Même en Espagne, comme le dit le film, Crowe il y arrive sur une Lambretta, strictement sans casque.
Il s’y rend car dans une ancienne abbaye de la côte atlantique espagnole (et pourtant il a été tourné en Irlande) une famille hispano-américaine s’est retrouvée entre les griffes d’un démon très puissant qui semble lui en vouloir, avec « Gabri », comme il l’appelle pour la moitié de l’enfant qu’il possédait.
Dans L’Exorciste du Pape, donc, il y a Franco Nero dans les vêtements blancs du Pape. Un Pape qui, bien que cela ne soit jamais dit explicitement, puisque nous sommes en 1987, est clairement Jean-Paul II.
Enfin, dans L’Exorciste du Pape, il y a une intrigue qui s’écarte assez explicitement du terrain consolidé de l’exorciste traditionnel pour tisser une trame de fond – on parle même de Inquisition et de secrets que, pour une fois, le Vatican aurait étouffés – ce qui a probablement suscité une sorte d’envie chez Dan Brun et dans beaucoup de ses disciples moins connus.

Mais ce qui frappe le plus, dans ce film réalisé par Julius Avery De Suzerains Et samaritainc’est qu’il semble être, consciemment et avec un mépris flagrant du danger et du ridicule, un film qui plus que l’horreur traditionnelle, et le modèle deexorciste À propos de Guillaume Friedkins qu’en vérité Amorth consacre également un documentaire, regard sur une série diversifiée de films allant des adaptations de romans de Brunprécisément, à la Constantin avec Keanu Reeves, le tout avec une nette tension au canon marvelien contemporain et à la tradition immortelle du film de copain.

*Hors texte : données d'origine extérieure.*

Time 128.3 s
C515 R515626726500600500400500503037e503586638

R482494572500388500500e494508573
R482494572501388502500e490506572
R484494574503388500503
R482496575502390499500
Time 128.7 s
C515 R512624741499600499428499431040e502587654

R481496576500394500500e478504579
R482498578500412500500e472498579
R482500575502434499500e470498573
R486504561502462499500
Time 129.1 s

Une fois en Espagne, après l’incipit d’horreur vaguement folklorique de Tropea, où un cochon reçoit une balle dans la tête, et après les drones survolant San Pietro, Borgo, le Tibre et Castel Sant’Angeloune fois confronté au démon qui veut s’en servir comme véhicule pour conquérir et détruire Sainte Mère l’Église, Crowe’s Amorth devra en effet faire équipe, à sa manière, avec une recrue espagnoleet se réconcilier avec les fardeaux de leurs consciences respectives que le démon veut utiliser contre eux : « vos péchés vous trouveront », est l’une des phrases récurrentes du film.

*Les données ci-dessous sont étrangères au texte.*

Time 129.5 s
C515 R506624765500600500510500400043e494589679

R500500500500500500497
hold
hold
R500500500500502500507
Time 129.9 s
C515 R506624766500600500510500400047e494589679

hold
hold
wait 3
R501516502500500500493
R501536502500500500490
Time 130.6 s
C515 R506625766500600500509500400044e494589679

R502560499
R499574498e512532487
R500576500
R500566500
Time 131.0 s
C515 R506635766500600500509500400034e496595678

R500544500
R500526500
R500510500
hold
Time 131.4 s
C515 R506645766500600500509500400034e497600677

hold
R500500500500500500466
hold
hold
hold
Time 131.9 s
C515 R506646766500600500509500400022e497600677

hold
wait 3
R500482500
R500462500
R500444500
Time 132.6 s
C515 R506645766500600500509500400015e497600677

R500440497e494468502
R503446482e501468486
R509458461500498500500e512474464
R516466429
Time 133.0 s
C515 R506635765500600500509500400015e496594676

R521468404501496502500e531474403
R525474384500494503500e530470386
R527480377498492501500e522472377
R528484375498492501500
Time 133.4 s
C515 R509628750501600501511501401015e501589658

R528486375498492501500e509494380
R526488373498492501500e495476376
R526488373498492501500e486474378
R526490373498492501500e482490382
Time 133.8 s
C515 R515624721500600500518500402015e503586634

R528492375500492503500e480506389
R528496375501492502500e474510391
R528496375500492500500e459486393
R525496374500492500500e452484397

Gabriel et son aide jeune et inexpérimenté déménageront ensemble un peu comme Tony Stark et le jeune Peter Parkercombattre le Mal à force de prières et de symboles religieux, bien sûr, mais aussi en utilisant les mains, et la force physique, et les superpuissances que la foi met à leur dispositionau cours de pratiques exorcistes ressemblant à des affrontements avec Thanos. Seulement avec des apparitions de la Madone qui se transforment en cauchemars diaboliques, et des femmes nues ensanglantées sortant des recoins de la culpabilité.

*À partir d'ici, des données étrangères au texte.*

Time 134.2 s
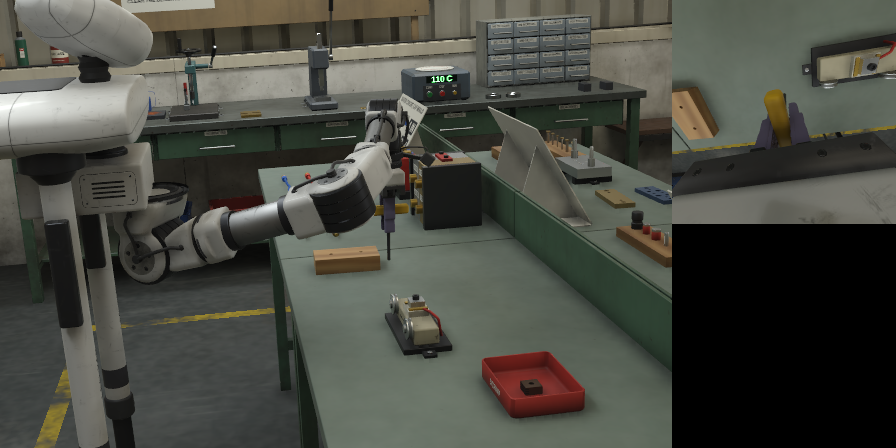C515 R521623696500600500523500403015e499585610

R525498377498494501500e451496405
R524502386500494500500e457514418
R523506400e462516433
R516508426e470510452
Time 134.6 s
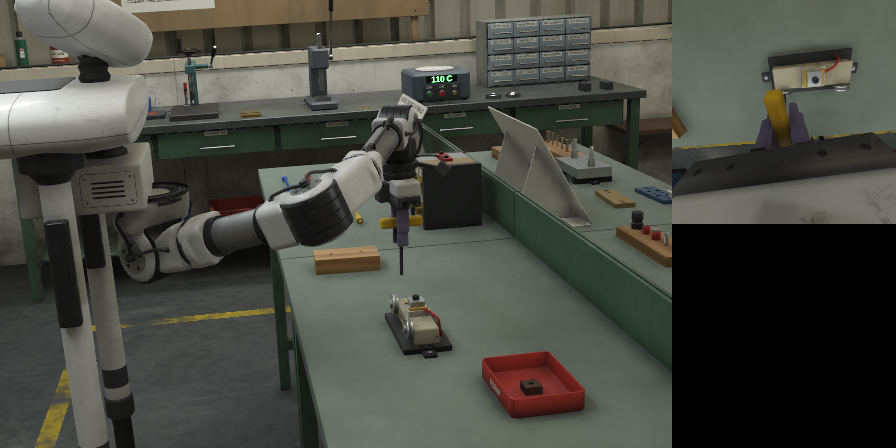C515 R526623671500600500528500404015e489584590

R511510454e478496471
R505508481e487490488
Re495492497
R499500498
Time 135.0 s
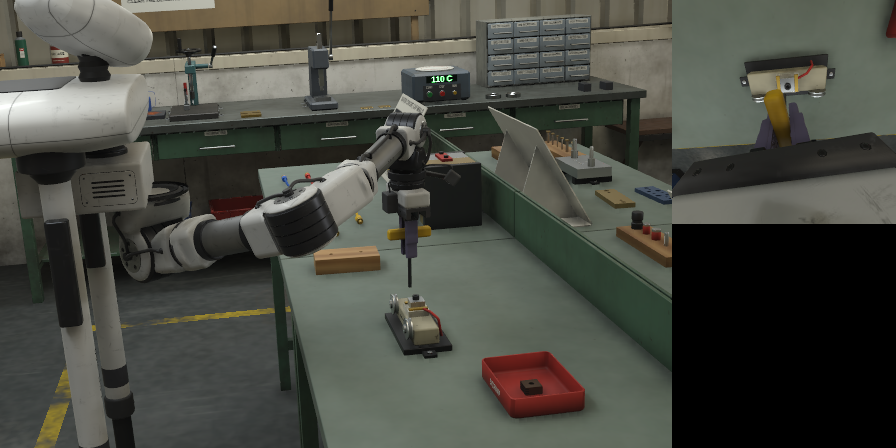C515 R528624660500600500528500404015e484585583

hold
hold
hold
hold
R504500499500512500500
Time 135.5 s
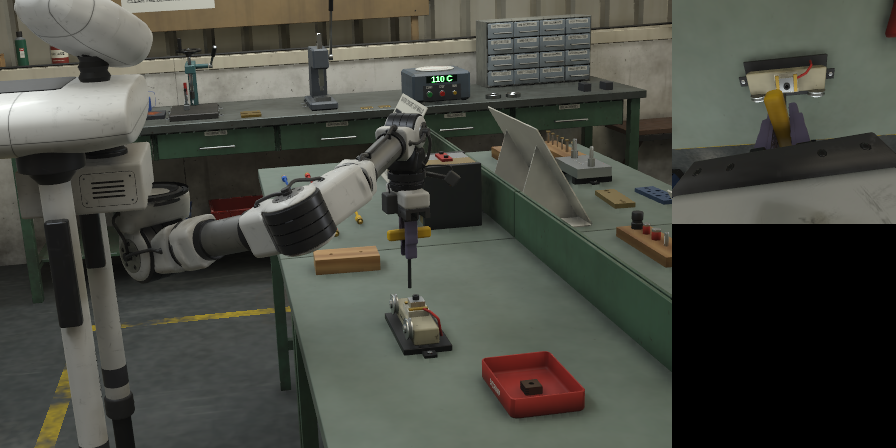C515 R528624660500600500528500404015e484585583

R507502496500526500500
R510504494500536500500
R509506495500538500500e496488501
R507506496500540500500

Puisqu’il s’agit d’un film basé sur un personnage réel, le controversé Amorth qui a défini le fruit du diable comme des homosexuels, Fiorello et Harry Potter, et a plutôt béni Forza Italia, le Vatican et les exorcistes, a exprimé une désapprobation composée du film.
Mais bon, pourrait-on dire, c’est Hollywood, le Hollywood le plus bruyant, d’Amorth ce n’est que le nom.
Tout le reste est film, invention, fantaisie. Un film qui ne peut même pas être défini comme beau, ou excitant, ou effrayant, mais qui, en vertu de sa course folle pour surmonter tous les obstacles et sauter tous les requins, a au moins la capacité de divertir avec un détachement ironique.
Et puis il y a Russel Crowe, qui en plus d’être quelqu’un qui nous aime est aussi un vrai acteur, même quand il fait des choses comme ça. Dommage qu’au cinéma on l’entende doublé par Luca Ward, et pas dans la version originale dans laquelle il arbore un curieux accent italien.